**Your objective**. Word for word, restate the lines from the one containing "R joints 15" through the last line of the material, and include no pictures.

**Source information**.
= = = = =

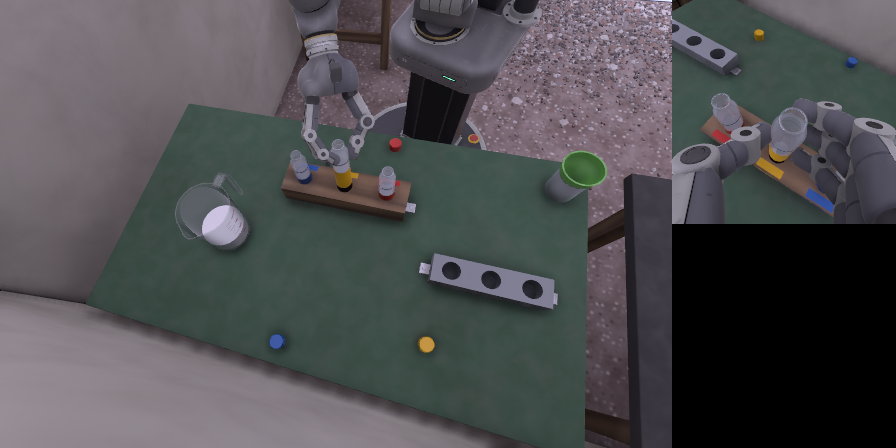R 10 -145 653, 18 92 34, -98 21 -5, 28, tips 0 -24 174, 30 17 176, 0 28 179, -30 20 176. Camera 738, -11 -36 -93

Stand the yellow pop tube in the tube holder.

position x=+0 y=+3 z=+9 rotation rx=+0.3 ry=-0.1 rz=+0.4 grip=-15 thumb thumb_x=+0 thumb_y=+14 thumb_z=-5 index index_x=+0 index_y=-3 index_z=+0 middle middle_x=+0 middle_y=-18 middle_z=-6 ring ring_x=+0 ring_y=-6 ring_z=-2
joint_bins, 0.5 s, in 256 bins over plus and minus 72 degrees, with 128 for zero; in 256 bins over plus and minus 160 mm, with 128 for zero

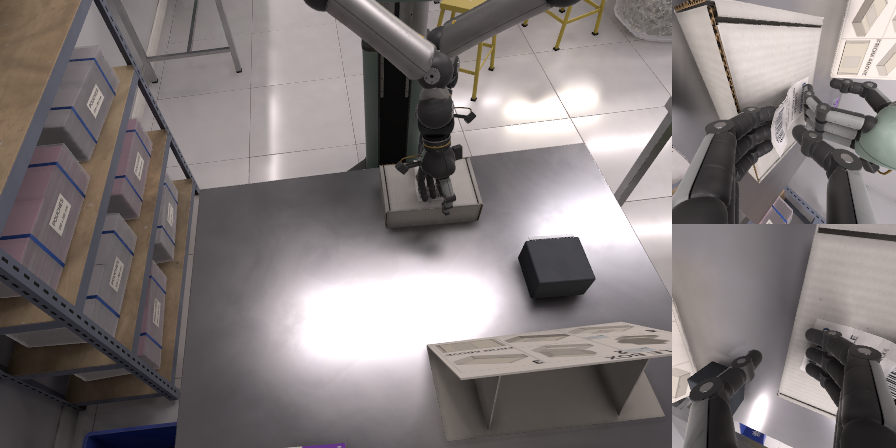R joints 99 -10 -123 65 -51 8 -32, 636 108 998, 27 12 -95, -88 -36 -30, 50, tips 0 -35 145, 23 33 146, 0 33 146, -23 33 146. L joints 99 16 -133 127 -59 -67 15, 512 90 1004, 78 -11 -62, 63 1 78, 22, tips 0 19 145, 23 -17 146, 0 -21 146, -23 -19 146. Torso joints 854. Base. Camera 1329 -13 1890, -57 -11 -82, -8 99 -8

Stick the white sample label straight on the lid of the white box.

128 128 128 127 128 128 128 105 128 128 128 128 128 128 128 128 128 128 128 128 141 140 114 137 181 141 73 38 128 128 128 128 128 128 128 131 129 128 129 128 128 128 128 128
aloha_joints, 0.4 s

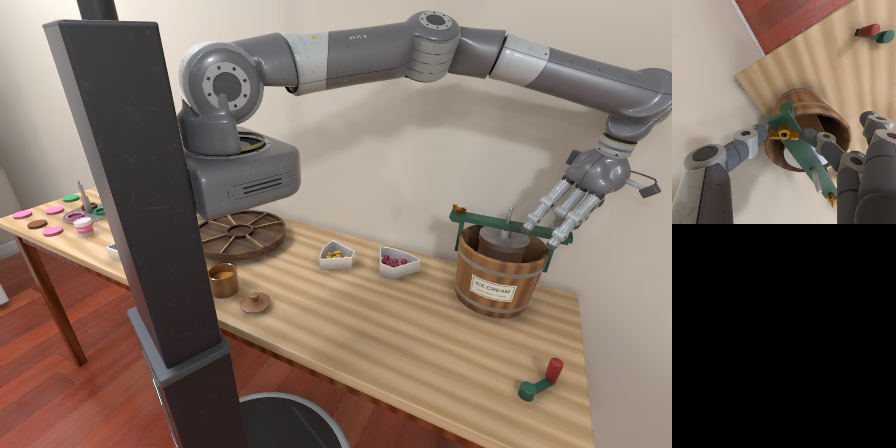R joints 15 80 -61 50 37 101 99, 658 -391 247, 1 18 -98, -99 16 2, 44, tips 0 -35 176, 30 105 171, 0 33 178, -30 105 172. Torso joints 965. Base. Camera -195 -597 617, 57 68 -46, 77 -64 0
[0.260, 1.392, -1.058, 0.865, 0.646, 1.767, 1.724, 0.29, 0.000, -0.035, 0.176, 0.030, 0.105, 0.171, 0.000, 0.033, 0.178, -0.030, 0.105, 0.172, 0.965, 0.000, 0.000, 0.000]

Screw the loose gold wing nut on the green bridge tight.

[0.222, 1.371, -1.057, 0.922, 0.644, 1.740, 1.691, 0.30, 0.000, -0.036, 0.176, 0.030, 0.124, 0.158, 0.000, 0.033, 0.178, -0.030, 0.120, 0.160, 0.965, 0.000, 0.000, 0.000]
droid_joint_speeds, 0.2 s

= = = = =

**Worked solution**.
R joints 15 80 -61 50 37 101 99, 658 -391 247, 1 18 -98, -99 16 2, 44, tips 0 -35 176, 30 105 171, 0 33 178, -30 105 172. Torso joints 965. Base. Camera -195 -597 617, 57 68 -46, 77 -64 0
[0.260, 1.392, -1.058, 0.865, 0.646, 1.767, 1.724, 0.29, 0.000, -0.035, 0.176, 0.030, 0.105, 0.171, 0.000, 0.033, 0.178, -0.030, 0.105, 0.172, 0.965, 0.000, 0.000, 0.000]

Screw the loose gold wing nut on the green bridge tight.

[0.222, 1.371, -1.057, 0.922, 0.644, 1.740, 1.691, 0.30, 0.000, -0.036, 0.176, 0.030, 0.124, 0.158, 0.000, 0.033, 0.178, -0.030, 0.120, 0.160, 0.965, 0.000, 0.000, 0.000]
droid_joint_speeds, 0.2 s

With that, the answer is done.